I just came across this article on Vice Motherboard, and it blew me away. The article was reporting on a paper published in Nature magazine on July 3, 2019, about unsupervised word embeddings capturing latent knowledge from materials science literature. Researchers from Lawrence Berkeley National Laboratory have built an AI trained on old scientific papers in materials science and made discoveries that humans missed.

 Using a natural language processing (NLP) algorithm called Word2vec, the AI combed through 3.3 million abstracts on materials science and analyzed relationships between a vocabulary of about 500,000 words. From the article:

Using just the words found in scientific abstracts, the algorithm was able to understand concepts such as the periodic table and the chemical structure of molecules. The algorithm linked words that were found close together, creating vectors of related words that helped define concepts. In some cases, words were linked to thermoelectric concepts but had never been written about as thermoelectric in any abstract they surveyed.

In other words, using word prediction algorithms, the researchers discovered links between words that suggested scientific discoveries about certain properties of materials that haven’t yet been discovered.

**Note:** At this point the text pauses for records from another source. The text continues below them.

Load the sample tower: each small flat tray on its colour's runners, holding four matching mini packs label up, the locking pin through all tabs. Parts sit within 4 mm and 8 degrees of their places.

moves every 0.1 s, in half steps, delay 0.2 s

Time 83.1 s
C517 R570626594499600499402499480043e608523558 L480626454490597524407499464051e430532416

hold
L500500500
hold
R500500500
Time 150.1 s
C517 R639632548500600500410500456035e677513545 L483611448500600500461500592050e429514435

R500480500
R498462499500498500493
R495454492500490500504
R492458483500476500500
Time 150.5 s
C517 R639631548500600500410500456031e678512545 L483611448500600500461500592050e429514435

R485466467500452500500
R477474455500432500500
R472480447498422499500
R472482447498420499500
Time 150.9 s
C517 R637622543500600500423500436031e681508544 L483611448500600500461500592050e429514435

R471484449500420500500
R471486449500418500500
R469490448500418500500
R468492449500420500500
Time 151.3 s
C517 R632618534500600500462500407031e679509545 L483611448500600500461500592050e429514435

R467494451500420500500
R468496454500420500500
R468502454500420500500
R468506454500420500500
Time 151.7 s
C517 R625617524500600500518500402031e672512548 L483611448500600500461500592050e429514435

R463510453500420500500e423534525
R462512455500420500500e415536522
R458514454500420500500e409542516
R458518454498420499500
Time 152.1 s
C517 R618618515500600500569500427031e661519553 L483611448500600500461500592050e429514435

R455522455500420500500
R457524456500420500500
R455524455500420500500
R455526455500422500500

One thing that AI is really good at is discovering patterns that can be missed by the human eye and brain—in other words, sorting through complicated, or “noisy” data. This ability has been leveraged to discover mites in bee colonies (see the last section of this blog post and this article), diagnose skin cancers (lots of articles on this one), and recognize traffic signs (this is actually an AI classification benchmark) and line markers on the roads (pretty much any new car on the road nowadays).

In this case, we are learning that we can apply AI to a bunch of noisy data—what could be noisier than language processing—and draw conclusions based on word proximity. We already have an example of this kind of technology: your phone already has a language predictability feature when you send texts.

How else can this technology be used?

The semiconductor engineer might suggest that we can analyze successful designs and make suggestions for new ways of designing chips or boards or systems, thus creating intelligent system design. The academic writer might suggest analyzing classic writers—say, Shakespeare—and determine, for example, whether he was the one who actually wrote all those plays and sonnets. The musician might suggest that we analyze all of Beethoven’s symphonies and spit out what his 10th symphony could have sounded like. The scientist might suggest that we can make discoveries by analyzing cancer research and come up with possibilities of new treatments. The artist might suggest that we can analyze works of art and determine whether they are originals. The parent says maybe AI can analyze a toddler’s temper tantrum and determine why he is falling apart. (And then I realize that toddlers’ behaviors are just too noisy and there’s no rhyme or reason to that scenario.)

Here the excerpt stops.